Abandoned Buildings

At the height of summer we actually contemplated evacuating the wasps. Although they were minding their own business and busy incidentally helping us in the garden, the nests were absolutely teeming with wasps. There were wasps everywhere.[1] The nests were so full that clumps of wasps would literally fall off as if bombing the ground below the backdoor, the out-house and the laundry. These wasps were not dwelling far away from our daily activities, they were right there at the centre of the action. It was intense.

The abandoned nests pictured here are two of six or seven. And so, due to the overwhelming numbers and despite my professional and personal proximity to people who argue for multispecies futures and my general agreement with those arguments [2] and Sophie’s day job as an ecologist, we almost talked ourselves into a mass evacuation (eviction? execution? massacre?). “We are having a house gig”, we said to each other. “What if there are kids and no epipens”, we said to each other. Oh, the terrible horrible dark powers of risk management training! What were we thinking?! Before starting the process, we had a moment of enlightenment and turned to the Internet to find out a little bit more about the Australian Paper Wasp. [3] We found out many extraordinary things about these guys that quickly shocked us out of our risk averse stupor.

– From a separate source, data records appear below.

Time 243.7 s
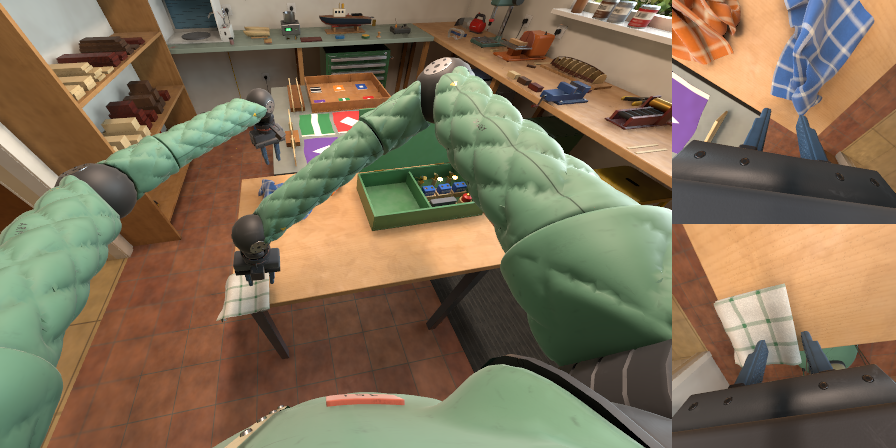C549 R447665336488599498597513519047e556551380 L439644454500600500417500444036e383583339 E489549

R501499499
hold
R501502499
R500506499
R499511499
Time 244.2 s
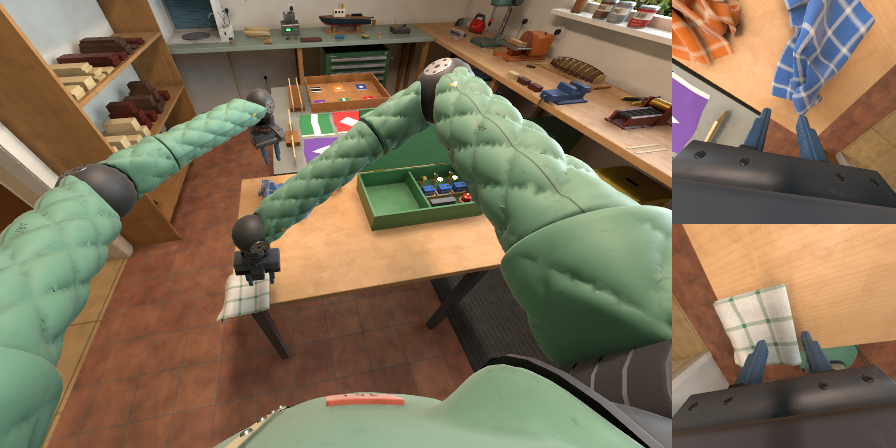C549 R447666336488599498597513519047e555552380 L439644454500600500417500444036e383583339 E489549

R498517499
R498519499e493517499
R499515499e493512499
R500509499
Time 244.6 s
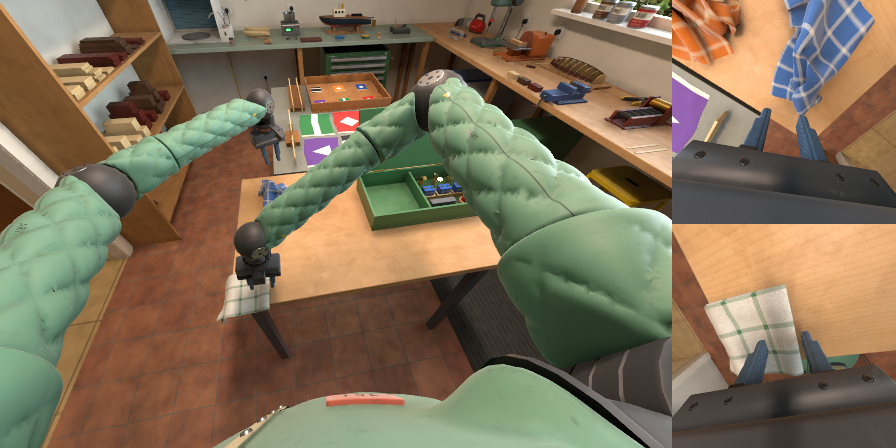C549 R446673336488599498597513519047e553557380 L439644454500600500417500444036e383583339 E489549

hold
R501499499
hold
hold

ABC Science website revealed that “The wasp prepares this paper ‘plaster’ by scraping tiny shavings of wood from old fence posts and rotten branches and mixing it with saliva. The queen wasp shapes the plaster into a series of chambers or cells, into each of which she lays a single egg.” [4] Over Spring and Summer they build these house a composite of different materials. In late summer and autumn, when we were contemplating the evacuation, the eggs begin to hatch. They were about two thirds of the way through a complex annual process. Once all the eggs have hatched they hibernate for the Winter and return in Spring to start the process again.

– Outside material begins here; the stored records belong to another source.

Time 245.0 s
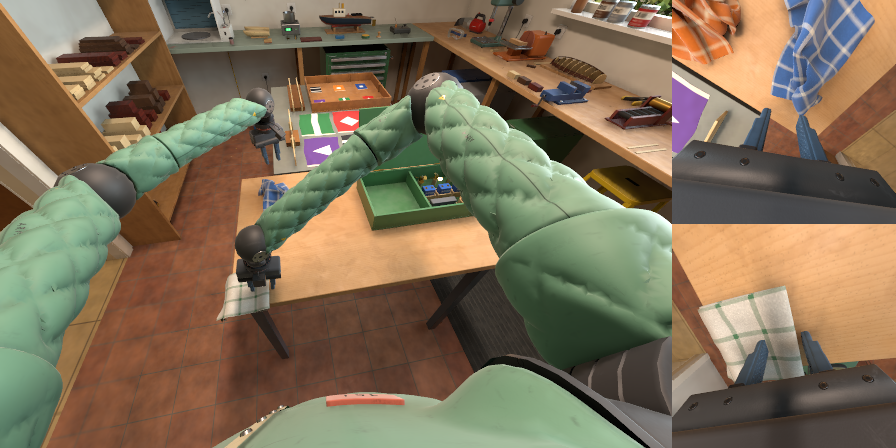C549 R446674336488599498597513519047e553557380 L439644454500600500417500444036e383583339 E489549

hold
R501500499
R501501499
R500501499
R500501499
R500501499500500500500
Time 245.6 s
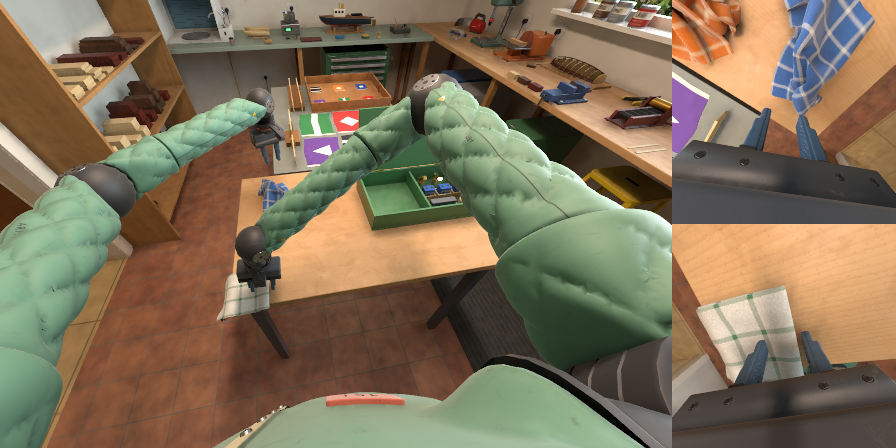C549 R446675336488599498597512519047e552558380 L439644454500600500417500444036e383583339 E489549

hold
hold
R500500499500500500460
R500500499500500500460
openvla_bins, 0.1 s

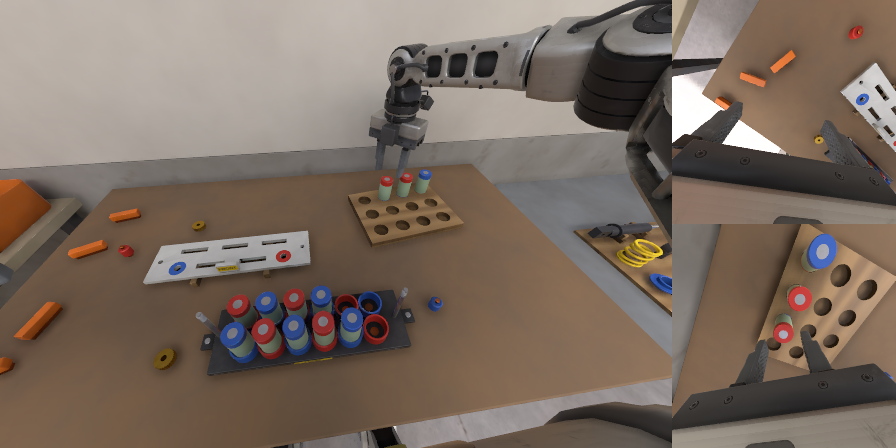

So we didn’t “evacuate” the wasps. Instead on the day of the gig we stopped people from using the doors that they were dive bombing. No humans or wasps were hurt. And now we have their abandoned homes to remind us of their presence. I hope they will be back this spring. Last winter we took down one of these houses after it had been abandoned to discourage them from setting up shop right above the back door, and they returned and put up a new one in the exactly same spot. Although I was a bit jumpy when swooped by the wasps when they were out and about doing their thing, as the year wore on I started to feel as though they were becoming used to my presence, but I actually think I was learning how to live with them.IMG_4496[1] My dad and I had a party trick. We could recite the whole of the kids book The Giant Jam Sandwich which was about a town that banded together to trap four million wasps in between two oversized slices of bread.

[2] See, for example, the work of my friends and colleagues Thom van Dooren, Flight Ways: Life and Loss at the Edge of Extinction (New York: Columbia UP, 2014) and Eben Kirksey, The Multispecies Salon (Durham: Duke UP, 2013). With friends like this you can’t get away with killing seven colonies of wasps. That’s a good thing.